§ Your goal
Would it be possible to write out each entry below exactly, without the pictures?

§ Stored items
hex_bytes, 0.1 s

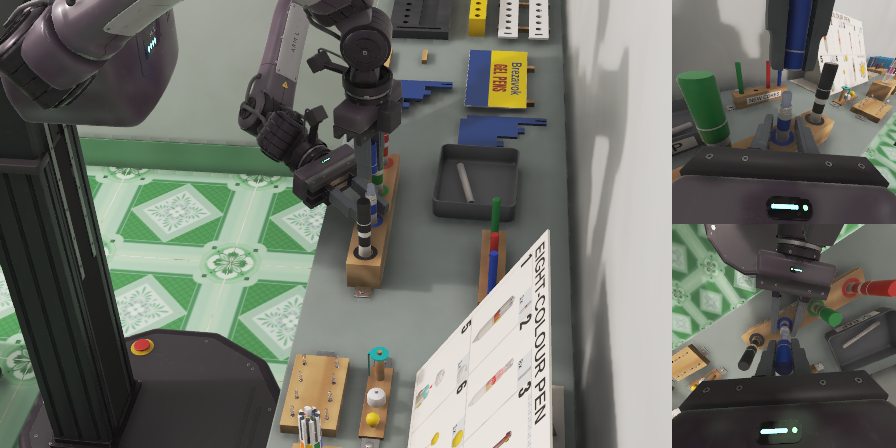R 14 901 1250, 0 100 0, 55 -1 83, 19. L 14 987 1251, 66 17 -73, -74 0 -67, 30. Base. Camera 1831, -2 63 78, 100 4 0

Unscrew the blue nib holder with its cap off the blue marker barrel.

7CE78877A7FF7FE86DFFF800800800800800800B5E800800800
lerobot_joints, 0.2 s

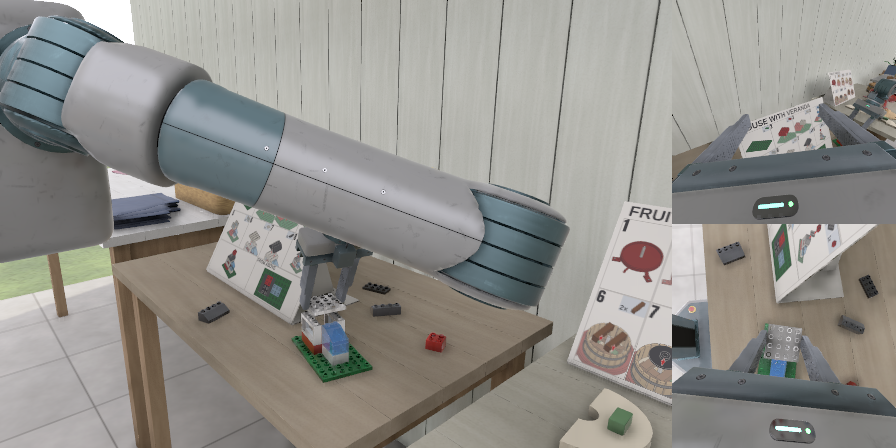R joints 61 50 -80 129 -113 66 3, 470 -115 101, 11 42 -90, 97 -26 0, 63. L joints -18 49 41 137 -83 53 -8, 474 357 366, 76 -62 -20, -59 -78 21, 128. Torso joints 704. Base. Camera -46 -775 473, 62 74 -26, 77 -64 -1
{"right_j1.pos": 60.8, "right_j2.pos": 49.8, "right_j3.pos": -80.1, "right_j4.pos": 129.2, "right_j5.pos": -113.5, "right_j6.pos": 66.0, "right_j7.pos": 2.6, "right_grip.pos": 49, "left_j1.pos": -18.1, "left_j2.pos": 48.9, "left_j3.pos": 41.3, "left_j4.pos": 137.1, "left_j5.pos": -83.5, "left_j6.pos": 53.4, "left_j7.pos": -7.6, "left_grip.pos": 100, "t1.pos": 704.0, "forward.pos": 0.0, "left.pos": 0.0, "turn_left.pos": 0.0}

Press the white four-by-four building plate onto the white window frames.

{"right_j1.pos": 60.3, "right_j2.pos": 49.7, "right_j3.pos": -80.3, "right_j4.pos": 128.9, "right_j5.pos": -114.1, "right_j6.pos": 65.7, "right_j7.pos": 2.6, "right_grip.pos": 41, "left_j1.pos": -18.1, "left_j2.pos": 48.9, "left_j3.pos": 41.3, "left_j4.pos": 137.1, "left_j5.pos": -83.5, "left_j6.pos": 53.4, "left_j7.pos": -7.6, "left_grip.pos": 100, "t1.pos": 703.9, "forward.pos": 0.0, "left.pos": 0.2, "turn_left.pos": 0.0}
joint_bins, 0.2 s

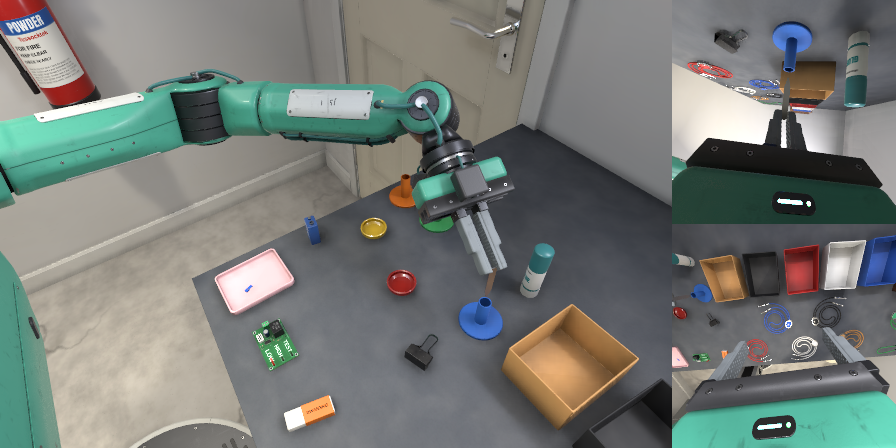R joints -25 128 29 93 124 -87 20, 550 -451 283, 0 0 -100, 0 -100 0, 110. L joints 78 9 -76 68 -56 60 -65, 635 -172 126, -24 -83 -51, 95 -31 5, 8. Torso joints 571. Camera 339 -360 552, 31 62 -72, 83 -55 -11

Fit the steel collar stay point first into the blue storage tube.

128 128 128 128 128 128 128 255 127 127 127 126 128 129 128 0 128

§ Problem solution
hex_bytes, 0.1 s

R 14 901 1250, 0 100 0, 55 -1 83, 19. L 14 987 1251, 66 17 -73, -74 0 -67, 30. Base. Camera 1831, -2 63 78, 100 4 0

Unscrew the blue nib holder with its cap off the blue marker barrel.

7CE78877A7FF7FE86DFFF800800800800800800B5E800800800
lerobot_joints, 0.2 s

R joints 61 50 -80 129 -113 66 3, 470 -115 101, 11 42 -90, 97 -26 0, 63. L joints -18 49 41 137 -83 53 -8, 474 357 366, 76 -62 -20, -59 -78 21, 128. Torso joints 704. Base. Camera -46 -775 473, 62 74 -26, 77 -64 -1
{"right_j1.pos": 60.8, "right_j2.pos": 49.8, "right_j3.pos": -80.1, "right_j4.pos": 129.2, "right_j5.pos": -113.5, "right_j6.pos": 66.0, "right_j7.pos": 2.6, "right_grip.pos": 49, "left_j1.pos": -18.1, "left_j2.pos": 48.9, "left_j3.pos": 41.3, "left_j4.pos": 137.1, "left_j5.pos": -83.5, "left_j6.pos": 53.4, "left_j7.pos": -7.6, "left_grip.pos": 100, "t1.pos": 704.0, "forward.pos": 0.0, "left.pos": 0.0, "turn_left.pos": 0.0}

Press the white four-by-four building plate onto the white window frames.

{"right_j1.pos": 60.3, "right_j2.pos": 49.7, "right_j3.pos": -80.3, "right_j4.pos": 128.9, "right_j5.pos": -114.1, "right_j6.pos": 65.7, "right_j7.pos": 2.6, "right_grip.pos": 41, "left_j1.pos": -18.1, "left_j2.pos": 48.9, "left_j3.pos": 41.3, "left_j4.pos": 137.1, "left_j5.pos": -83.5, "left_j6.pos": 53.4, "left_j7.pos": -7.6, "left_grip.pos": 100, "t1.pos": 703.9, "forward.pos": 0.0, "left.pos": 0.2, "turn_left.pos": 0.0}
joint_bins, 0.2 s

R joints -25 128 29 93 124 -87 20, 550 -451 283, 0 0 -100, 0 -100 0, 110. L joints 78 9 -76 68 -56 60 -65, 635 -172 126, -24 -83 -51, 95 -31 5, 8. Torso joints 571. Camera 339 -360 552, 31 62 -72, 83 -55 -11

Fit the steel collar stay point first into the blue storage tube.

128 128 128 128 128 128 128 255 127 127 127 126 128 129 128 0 128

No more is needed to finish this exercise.